High quality software engineering is the product of a team. No one individual can be expected to deliver, nor take credit for, a successful product on his or her own. This gets fuzzy in small startups where there may only be one engineer, but otherwise holds true. A culture that celebrates one individual at the cost of another is making a grievous mistake.

There is an important distinction to note here about what comprises a *team* of engineers versus a group. The distinction is that a group is not a team until everyone in the group is committed the purpose [1]. In my experience, this commitment comes from inspirational leadership and transparency. The fact that an engineer is employed by a company is not reason enough to incite the determination, dedication, and thoughtfulness necessary to produce quality code. Committed engineers are engineers who are proud to work where they work and excited to talk about their jobs and their company's products.

Stake in the Product

A healthy culture builds a product that means something to them. This can happen in a lot of ways, one of which is by connecting the engineers with the users. Some examples are providing engineering the opportunity to sit with the customer support team, to join sales or product folks on customer visits, or to attend company conventions. As an engineer, it is such a rewarding feeling to meet a customer and hear their story about how a feature you built makes their life better or how the bug you fixed made their day. This kind of connection is what makes the software you build at your job significantly more meaningful than any college project or homework assignment.

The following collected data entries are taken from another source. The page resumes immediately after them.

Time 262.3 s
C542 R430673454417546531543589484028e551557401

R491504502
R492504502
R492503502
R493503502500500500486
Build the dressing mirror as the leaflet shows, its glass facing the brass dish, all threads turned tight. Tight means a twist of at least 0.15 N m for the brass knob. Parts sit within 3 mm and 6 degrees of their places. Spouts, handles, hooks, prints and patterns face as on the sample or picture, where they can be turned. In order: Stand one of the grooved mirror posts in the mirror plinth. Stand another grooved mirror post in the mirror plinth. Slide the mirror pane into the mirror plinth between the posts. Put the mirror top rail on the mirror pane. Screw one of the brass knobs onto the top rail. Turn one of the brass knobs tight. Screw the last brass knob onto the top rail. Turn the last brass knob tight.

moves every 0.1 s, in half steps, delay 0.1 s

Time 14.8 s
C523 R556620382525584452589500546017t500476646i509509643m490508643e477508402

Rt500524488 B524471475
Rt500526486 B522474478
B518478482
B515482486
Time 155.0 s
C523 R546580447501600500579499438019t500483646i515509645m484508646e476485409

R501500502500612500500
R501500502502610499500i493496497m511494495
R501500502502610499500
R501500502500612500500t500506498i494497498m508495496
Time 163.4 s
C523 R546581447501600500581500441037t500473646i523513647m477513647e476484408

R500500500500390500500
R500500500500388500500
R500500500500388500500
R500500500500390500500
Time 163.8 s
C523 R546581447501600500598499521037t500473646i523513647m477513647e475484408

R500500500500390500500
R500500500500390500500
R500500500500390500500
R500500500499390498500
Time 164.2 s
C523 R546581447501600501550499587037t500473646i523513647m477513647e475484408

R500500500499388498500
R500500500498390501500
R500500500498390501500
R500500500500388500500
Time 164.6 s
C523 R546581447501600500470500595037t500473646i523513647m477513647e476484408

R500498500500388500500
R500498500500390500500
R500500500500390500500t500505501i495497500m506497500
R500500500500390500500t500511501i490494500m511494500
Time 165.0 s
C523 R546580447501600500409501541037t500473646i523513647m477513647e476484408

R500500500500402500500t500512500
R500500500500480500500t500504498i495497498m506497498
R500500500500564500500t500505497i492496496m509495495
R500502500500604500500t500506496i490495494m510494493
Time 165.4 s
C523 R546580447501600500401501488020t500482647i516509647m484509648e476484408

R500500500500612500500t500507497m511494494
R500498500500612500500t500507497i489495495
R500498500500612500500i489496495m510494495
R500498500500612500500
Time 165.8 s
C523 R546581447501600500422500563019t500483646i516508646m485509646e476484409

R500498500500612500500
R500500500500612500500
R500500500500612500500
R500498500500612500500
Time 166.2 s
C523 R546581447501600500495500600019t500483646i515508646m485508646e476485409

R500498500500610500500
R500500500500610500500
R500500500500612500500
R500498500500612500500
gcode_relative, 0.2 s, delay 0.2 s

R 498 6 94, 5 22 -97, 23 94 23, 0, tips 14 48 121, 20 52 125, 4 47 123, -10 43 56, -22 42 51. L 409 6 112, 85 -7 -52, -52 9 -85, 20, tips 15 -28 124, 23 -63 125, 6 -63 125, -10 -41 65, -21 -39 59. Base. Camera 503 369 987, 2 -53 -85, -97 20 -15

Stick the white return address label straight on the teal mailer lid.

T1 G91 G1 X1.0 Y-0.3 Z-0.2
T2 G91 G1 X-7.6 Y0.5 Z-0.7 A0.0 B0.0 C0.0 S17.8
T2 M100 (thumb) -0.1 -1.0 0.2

The next critical piece of this is a healthy relationship between the product and engineering teams. I've always been baffled by product management teams that treat engineers like they are incapable of contributing to product design. Product and engineering need to function together like two sides of a brain; and respect needs to flow in both directions. Giving engineers a say in the product design simultaneously gives them stake in outcome. People are much more likely to care about the success of something they helped design versus something they were told how to do.

Equally, a culture that does not respect the purpose of its product team is no better off than one that does respecting engineering. The truly successful cultures of which I have been a part were made up of cross functional teams of product & engineering talent working together to set short term and long term goals; write achievable design specifications; and build software that makes both groups proud.


Next up: Experiments! Happy cultures promote experimenting with features over endlessly debating them [2]. One company where I've seen this really done well is Yammer, where each feature has a clear definition of success, but is assumed to be unnecessary until proven otherwise by objective usage metrics and customer feedback [3]. This precludes endless debates or analysis paralysis, and effectively lets product and engineering teams focus on what matters: building software. A positive side effect of writing software that inherently supports experimenting is that it encourages a culture that commits to small, manageable deliverables.

Encourage Learning

Another hallmark is a culture that encourages establishing a *deep understanding* of the tools, work flows, and responsibilities that go into producing production ready software. A team that knows __why__ something must be done in a certain fashion will encounter substantially less mistakes than a team kept ignorant by relying too heavily on process scripts. Intuitively it seems natural to reduce mistakes by automating processes and restricting influence. In my experience, it is a fine balance of the safety in automated process and the danger in freedom that produces a well rounded team more apt to optimize the whole rather than their own piece of it. Automated process saves time and avoids unintended errors, but that intentionally dangerous freedom lets the engineers know that they are respected and responsible for the success of their own products. That responsibility provides the motivation to go the extra mile to truly understand, for example, how a service is going to function in a production environment, or how version control really works.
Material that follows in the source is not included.